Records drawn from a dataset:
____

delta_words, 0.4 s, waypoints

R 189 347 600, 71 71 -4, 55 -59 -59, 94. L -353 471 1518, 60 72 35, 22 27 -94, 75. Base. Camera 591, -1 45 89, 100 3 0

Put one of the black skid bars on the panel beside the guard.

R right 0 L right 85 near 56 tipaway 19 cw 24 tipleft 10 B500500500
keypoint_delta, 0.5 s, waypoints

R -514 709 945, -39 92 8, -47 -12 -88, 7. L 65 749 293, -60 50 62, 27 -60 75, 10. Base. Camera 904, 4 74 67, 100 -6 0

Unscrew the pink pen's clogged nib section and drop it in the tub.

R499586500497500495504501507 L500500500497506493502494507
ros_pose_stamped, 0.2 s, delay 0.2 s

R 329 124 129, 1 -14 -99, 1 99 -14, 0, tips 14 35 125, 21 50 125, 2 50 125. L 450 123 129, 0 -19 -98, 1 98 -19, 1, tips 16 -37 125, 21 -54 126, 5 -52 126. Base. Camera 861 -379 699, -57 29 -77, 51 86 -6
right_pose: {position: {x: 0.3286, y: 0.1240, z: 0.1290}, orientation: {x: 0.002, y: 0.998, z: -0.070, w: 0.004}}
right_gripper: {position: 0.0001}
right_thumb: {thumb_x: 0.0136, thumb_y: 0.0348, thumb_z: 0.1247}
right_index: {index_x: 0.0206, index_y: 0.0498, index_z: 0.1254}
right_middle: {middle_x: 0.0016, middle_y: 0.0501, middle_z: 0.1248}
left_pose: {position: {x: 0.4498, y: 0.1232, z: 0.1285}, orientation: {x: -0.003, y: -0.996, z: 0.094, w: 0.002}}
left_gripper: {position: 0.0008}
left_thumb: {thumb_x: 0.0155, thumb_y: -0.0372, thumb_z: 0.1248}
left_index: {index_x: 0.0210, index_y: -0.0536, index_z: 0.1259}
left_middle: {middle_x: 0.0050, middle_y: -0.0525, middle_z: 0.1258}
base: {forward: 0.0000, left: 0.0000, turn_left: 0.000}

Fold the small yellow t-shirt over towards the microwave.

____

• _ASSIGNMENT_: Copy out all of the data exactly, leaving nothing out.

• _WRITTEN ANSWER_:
delta_words, 0.4 s, waypoints

R 189 347 600, 71 71 -4, 55 -59 -59, 94. L -353 471 1518, 60 72 35, 22 27 -94, 75. Base. Camera 591, -1 45 89, 100 3 0

Put one of the black skid bars on the panel beside the guard.

R right 0 L right 85 near 56 tipaway 19 cw 24 tipleft 10 B500500500
keypoint_delta, 0.5 s, waypoints

R -514 709 945, -39 92 8, -47 -12 -88, 7. L 65 749 293, -60 50 62, 27 -60 75, 10. Base. Camera 904, 4 74 67, 100 -6 0

Unscrew the pink pen's clogged nib section and drop it in the tub.

R499586500497500495504501507 L500500500497506493502494507
ros_pose_stamped, 0.2 s, delay 0.2 s

R 329 124 129, 1 -14 -99, 1 99 -14, 0, tips 14 35 125, 21 50 125, 2 50 125. L 450 123 129, 0 -19 -98, 1 98 -19, 1, tips 16 -37 125, 21 -54 126, 5 -52 126. Base. Camera 861 -379 699, -57 29 -77, 51 86 -6
right_pose: {position: {x: 0.3286, y: 0.1240, z: 0.1290}, orientation: {x: 0.002, y: 0.998, z: -0.070, w: 0.004}}
right_gripper: {position: 0.0001}
right_thumb: {thumb_x: 0.0136, thumb_y: 0.0348, thumb_z: 0.1247}
right_index: {index_x: 0.0206, index_y: 0.0498, index_z: 0.1254}
right_middle: {middle_x: 0.0016, middle_y: 0.0501, middle_z: 0.1248}
left_pose: {position: {x: 0.4498, y: 0.1232, z: 0.1285}, orientation: {x: -0.003, y: -0.996, z: 0.094, w: 0.002}}
left_gripper: {position: 0.0008}
left_thumb: {thumb_x: 0.0155, thumb_y: -0.0372, thumb_z: 0.1248}
left_index: {index_x: 0.0210, index_y: -0.0536, index_z: 0.1259}
left_middle: {middle_x: 0.0050, middle_y: -0.0525, middle_z: 0.1258}
base: {forward: 0.0000, left: 0.0000, turn_left: 0.000}

Fold the small yellow t-shirt over towards the microwave.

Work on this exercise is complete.